Para mi bolsillo de motociclista del subdesarrollo Chile está caro lo que me precipita a tomar una decisión rápida: salir de Chile. Ahora, a la permanente presencia del desierto se le suma, primero en forma esporádica y luego definitiva, el mar. Andamos, entonces, sobre una ruta que atraviesa un desierto infinito que tiene a su costado el mar. Hay otros elementos: un cementerio anterior a las olas, al hombre y la muerte. En las caletas, los botes dan la sensación de estar abandonados, como los pueblos que atravieso. No se ve a nadie por las pocas calles que rodean las casas, en algún tendedero, camisas, pantalones, medias puestas a secar hablan de la vida cotidiana. Transmite, el atravesar estos pueblos, una pesadez metafísica. El cielo, de un gris post era atómica, acrecienta la intranquilidad. Pequeños morros entran hacia el mar. Al atardecer llego a Tocopilla. Antes de que la noche se rehaga acomodo la moto bajo techo, le saco el equipaje, entro a una pieza iluminada en forma miserable, a los cinco minutos, antes el riesgo seguro de caer en una depresión salgo a la calle. Esta parte del mundo, este pequeño norte del gran sur, este pueblo de Chile están iluminados, durante todo el día, por una lamparita de 25 watts, sucia del polvillo acumulado por siglos. No sé si los ojos de estos hombres esperan la niebla que ha de durar cien años o la niebla acaba de irse hace horas, después de estar cien años; lo mismo da, Tocopilla, cien años antes, cien años después, es eso: la certeza de una nubosidad infinita con olor a harina de pescado. Y dos chimeneas gigantes y altos paredones a la entrada del puerto y una acelerada rápida a la mañana siguiente.
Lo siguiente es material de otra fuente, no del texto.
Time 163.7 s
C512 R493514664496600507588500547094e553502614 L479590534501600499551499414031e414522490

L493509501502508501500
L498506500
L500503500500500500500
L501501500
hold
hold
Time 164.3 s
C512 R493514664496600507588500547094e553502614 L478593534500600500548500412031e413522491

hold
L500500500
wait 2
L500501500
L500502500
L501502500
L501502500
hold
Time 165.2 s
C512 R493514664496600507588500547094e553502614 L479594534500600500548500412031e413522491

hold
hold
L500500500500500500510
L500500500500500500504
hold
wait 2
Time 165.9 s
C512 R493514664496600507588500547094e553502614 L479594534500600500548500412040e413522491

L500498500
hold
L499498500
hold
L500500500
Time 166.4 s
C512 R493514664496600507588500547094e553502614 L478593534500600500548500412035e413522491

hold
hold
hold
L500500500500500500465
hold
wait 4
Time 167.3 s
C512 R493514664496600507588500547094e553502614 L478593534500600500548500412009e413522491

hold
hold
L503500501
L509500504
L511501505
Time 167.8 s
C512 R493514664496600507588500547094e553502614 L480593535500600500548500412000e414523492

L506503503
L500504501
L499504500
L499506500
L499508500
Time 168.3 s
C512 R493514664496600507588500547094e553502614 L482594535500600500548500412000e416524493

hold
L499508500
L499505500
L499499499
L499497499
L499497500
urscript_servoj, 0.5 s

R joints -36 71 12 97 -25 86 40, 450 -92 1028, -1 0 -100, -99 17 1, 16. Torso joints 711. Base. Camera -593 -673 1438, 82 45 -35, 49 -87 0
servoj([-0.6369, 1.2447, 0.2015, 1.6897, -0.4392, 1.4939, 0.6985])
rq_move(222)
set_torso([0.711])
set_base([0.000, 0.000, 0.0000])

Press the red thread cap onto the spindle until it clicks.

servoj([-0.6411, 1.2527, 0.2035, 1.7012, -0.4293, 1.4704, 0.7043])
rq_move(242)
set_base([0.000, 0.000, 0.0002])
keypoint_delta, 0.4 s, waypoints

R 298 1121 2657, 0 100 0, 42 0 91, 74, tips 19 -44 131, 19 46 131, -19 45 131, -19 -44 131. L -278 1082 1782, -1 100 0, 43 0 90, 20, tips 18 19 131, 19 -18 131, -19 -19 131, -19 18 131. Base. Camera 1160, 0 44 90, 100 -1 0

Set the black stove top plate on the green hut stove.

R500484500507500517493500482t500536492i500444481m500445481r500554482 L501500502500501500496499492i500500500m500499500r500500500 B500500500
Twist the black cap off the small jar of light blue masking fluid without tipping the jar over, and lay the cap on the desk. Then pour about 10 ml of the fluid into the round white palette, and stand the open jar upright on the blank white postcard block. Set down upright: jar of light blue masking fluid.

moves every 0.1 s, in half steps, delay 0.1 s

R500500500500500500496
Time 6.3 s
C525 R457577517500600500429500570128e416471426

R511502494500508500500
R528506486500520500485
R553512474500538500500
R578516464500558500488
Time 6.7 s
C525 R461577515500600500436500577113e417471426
En Iquique está el sol que a Tocopilla le falta. Y tablas de surf donde los surfistas esperan que a la sucesión de pequeñas olas le continúe la Gran Ola que les dé unos segundos de vértigo y equilibrio, mientras tanto aprenden la paciencia. Lubrico, después de que Alberto en Antofagasta me advirtiera del desgaste, la cadena de la moto. Hablamos, con Stefan y Yanina, del tiempo que se hace distancia, de los kilómetros que se vuelven parientes, de lo agradable que es pensar en la familia cuando se está lejos de ella. De las rutas que antes de ser planas fueron espirales ovillados arrastrados por el viento original. En Arica nos reencontramos en la oficina de turismo. Nos dicen que saliendo de la ciudad, camino a Perú, abundan los camping. Los camping abundan pero los dueños no. De y por casualidad, ( al final la casualidad es la gran protectora de todo viajero ), acampamos en la casa de Marcela, hiperactiva e hiperamable. Ellos duermen en su combi-mariposa. Yo armo carpa. La máquina vagón que une las ciudades fronterizas de Arica y Tacna me despierta a su paso por el frente de la casa. Un caballo pasta entre la carpa y la moto. Sentir el olor de su pelaje me vuelve niño. Viajar me vuelve niño. Dos niñeces juntas me dejan en la pre-existencia. Hoy es día de frontera, de pasaporte y tarjeta verde, de migración y aduana. Es un paso fronterizo sin comercio, alejado de las ciudades. En Tacna me despido de los suizos y su combi-anaranjada. Coincidimos que, de las vidas que conocemos, la mejor es esta.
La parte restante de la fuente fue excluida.